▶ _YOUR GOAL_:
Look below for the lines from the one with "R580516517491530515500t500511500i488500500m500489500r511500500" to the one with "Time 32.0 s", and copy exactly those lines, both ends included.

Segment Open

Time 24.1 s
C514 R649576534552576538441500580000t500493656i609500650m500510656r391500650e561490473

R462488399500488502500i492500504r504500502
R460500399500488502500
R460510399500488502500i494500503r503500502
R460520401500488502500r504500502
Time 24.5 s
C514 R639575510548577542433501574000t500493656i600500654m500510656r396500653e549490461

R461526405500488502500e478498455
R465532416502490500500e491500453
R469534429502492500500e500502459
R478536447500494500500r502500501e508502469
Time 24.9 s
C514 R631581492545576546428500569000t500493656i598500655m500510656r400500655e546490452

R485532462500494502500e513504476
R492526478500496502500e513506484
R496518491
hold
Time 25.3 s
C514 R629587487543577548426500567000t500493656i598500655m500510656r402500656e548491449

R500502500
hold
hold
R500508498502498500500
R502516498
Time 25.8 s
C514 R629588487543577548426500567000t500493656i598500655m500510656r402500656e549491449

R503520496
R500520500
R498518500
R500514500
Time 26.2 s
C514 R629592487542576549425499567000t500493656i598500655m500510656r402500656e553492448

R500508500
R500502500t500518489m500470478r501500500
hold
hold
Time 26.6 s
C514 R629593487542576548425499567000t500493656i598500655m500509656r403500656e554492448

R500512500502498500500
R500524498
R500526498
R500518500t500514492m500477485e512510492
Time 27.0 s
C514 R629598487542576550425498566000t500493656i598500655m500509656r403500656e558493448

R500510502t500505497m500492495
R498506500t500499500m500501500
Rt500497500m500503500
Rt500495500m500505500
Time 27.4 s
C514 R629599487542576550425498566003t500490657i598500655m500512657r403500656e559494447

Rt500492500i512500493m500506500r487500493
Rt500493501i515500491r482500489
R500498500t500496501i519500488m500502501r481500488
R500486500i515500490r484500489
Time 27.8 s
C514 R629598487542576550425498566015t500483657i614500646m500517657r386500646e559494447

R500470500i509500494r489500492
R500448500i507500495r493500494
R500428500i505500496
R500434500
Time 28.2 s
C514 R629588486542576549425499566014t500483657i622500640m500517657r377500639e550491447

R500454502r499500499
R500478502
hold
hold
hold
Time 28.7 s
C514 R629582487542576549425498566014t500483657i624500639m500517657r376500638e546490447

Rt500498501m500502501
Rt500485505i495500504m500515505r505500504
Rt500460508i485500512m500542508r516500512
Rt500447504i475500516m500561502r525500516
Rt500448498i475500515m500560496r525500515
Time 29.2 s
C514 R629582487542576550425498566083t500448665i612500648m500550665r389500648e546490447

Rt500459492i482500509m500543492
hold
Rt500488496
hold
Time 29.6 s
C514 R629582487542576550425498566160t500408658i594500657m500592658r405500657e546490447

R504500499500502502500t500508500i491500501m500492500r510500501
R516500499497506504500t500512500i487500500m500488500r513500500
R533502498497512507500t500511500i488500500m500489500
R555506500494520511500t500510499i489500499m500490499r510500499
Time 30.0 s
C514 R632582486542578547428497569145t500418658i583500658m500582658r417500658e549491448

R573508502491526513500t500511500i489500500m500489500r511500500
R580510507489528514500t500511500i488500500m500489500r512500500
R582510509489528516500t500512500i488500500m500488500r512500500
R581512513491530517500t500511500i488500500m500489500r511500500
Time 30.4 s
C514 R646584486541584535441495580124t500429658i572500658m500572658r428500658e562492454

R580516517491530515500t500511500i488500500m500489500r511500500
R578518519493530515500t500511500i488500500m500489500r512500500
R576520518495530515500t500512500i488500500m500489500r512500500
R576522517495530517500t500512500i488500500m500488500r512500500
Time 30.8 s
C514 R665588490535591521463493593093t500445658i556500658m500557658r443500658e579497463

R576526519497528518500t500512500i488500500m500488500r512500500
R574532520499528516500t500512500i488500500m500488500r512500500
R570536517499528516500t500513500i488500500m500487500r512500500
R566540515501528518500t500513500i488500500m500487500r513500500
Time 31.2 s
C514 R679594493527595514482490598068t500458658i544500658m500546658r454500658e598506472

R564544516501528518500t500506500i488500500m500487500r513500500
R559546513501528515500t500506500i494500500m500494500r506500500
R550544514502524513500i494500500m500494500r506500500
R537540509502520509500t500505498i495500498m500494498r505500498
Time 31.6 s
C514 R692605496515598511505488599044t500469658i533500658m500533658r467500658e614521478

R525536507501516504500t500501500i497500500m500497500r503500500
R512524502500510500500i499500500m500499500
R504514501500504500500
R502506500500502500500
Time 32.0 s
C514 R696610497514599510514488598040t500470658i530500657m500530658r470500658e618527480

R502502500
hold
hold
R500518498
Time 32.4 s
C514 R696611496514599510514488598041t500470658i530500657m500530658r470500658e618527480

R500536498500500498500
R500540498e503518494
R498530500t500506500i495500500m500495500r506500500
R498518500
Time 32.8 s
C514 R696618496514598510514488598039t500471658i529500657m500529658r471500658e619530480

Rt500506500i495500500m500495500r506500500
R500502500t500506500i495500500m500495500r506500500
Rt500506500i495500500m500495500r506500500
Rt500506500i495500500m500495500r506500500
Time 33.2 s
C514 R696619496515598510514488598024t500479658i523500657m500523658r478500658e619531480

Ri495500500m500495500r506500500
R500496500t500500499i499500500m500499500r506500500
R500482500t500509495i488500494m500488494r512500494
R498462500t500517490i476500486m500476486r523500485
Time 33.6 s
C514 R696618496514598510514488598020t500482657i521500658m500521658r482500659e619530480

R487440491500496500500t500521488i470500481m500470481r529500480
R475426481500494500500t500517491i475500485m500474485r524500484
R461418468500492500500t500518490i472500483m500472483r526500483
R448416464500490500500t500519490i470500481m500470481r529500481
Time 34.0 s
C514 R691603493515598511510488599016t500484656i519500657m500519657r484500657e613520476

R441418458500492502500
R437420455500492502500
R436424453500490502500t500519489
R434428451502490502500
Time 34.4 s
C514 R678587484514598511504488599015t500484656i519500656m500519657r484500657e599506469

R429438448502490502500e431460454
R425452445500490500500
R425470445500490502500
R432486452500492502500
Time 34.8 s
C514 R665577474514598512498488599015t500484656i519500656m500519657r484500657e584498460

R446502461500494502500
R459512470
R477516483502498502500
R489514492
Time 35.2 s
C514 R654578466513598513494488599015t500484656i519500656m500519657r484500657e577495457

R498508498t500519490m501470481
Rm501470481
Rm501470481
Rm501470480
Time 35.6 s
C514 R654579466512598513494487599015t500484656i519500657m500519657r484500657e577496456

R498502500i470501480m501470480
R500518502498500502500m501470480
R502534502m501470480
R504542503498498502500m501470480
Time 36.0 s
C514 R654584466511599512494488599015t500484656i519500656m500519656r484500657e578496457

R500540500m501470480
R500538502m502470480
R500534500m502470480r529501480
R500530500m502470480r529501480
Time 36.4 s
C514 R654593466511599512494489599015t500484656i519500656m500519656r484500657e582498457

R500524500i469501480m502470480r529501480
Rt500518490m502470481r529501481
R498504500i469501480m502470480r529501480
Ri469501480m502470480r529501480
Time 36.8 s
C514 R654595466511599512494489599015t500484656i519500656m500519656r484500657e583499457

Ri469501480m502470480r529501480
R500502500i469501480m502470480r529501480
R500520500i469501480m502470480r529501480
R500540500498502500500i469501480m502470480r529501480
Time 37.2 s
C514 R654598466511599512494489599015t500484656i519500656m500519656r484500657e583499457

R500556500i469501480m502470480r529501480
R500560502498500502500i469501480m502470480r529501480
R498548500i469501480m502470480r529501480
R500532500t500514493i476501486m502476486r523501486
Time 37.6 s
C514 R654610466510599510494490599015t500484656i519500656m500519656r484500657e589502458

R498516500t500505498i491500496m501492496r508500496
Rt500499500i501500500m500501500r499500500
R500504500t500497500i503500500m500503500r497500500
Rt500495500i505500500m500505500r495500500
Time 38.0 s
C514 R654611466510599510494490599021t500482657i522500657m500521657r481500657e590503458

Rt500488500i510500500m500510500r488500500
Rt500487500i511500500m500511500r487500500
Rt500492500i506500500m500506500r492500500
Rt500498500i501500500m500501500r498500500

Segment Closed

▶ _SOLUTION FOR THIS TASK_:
R580516517491530515500t500511500i488500500m500489500r511500500
R578518519493530515500t500511500i488500500m500489500r512500500
R576520518495530515500t500512500i488500500m500489500r512500500
R576522517495530517500t500512500i488500500m500488500r512500500
Time 30.8 s
C514 R665588490535591521463493593093t500445658i556500658m500557658r443500658e579497463

R576526519497528518500t500512500i488500500m500488500r512500500
R574532520499528516500t500512500i488500500m500488500r512500500
R570536517499528516500t500513500i488500500m500487500r512500500
R566540515501528518500t500513500i488500500m500487500r513500500
Time 31.2 s
C514 R679594493527595514482490598068t500458658i544500658m500546658r454500658e598506472

R564544516501528518500t500506500i488500500m500487500r513500500
R559546513501528515500t500506500i494500500m500494500r506500500
R550544514502524513500i494500500m500494500r506500500
R537540509502520509500t500505498i495500498m500494498r505500498
Time 31.6 s
C514 R692605496515598511505488599044t500469658i533500658m500533658r467500658e614521478

R525536507501516504500t500501500i497500500m500497500r503500500
R512524502500510500500i499500500m500499500
R504514501500504500500
R502506500500502500500
Time 32.0 s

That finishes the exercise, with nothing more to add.